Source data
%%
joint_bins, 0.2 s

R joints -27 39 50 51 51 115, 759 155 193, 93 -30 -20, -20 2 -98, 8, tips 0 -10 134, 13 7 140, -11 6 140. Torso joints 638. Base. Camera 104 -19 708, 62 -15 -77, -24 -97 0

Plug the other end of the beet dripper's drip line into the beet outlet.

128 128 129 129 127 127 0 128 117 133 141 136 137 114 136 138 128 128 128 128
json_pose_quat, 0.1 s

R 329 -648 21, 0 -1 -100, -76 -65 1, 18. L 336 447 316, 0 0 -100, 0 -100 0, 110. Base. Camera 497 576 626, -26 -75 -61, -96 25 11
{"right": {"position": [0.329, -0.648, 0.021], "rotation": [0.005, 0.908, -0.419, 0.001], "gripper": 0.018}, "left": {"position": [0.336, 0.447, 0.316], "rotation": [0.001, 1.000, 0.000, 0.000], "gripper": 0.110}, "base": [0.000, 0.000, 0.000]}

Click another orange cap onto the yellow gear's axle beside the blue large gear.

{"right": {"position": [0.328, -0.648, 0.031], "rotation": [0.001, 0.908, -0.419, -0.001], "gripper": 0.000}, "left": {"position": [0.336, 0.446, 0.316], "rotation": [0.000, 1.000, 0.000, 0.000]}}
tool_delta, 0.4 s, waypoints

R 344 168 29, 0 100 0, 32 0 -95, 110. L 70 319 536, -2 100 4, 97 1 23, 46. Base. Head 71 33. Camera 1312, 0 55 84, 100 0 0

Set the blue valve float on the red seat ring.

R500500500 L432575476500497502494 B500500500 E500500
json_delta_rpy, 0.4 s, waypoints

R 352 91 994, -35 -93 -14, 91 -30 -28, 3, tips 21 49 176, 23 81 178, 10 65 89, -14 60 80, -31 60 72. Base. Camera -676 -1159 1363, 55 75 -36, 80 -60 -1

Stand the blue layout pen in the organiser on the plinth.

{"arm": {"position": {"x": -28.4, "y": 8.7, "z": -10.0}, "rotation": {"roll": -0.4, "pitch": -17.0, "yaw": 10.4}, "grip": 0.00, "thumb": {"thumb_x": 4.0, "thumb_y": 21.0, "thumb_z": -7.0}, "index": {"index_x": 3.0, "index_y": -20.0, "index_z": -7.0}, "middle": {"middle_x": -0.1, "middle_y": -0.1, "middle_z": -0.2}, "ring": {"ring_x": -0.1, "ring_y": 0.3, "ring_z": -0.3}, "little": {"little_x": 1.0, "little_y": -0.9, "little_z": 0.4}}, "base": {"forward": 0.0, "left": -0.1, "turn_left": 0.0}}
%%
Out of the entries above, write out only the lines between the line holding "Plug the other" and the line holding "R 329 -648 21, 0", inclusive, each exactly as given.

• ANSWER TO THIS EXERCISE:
Plug the other end of the beet dripper's drip line into the beet outlet.

128 128 129 129 127 127 0 128 117 133 141 136 137 114 136 138 128 128 128 128
json_pose_quat, 0.1 s

R 329 -648 21, 0 -1 -100, -76 -65 1, 18. L 336 447 316, 0 0 -100, 0 -100 0, 110. Base. Camera 497 576 626, -26 -75 -61, -96 25 11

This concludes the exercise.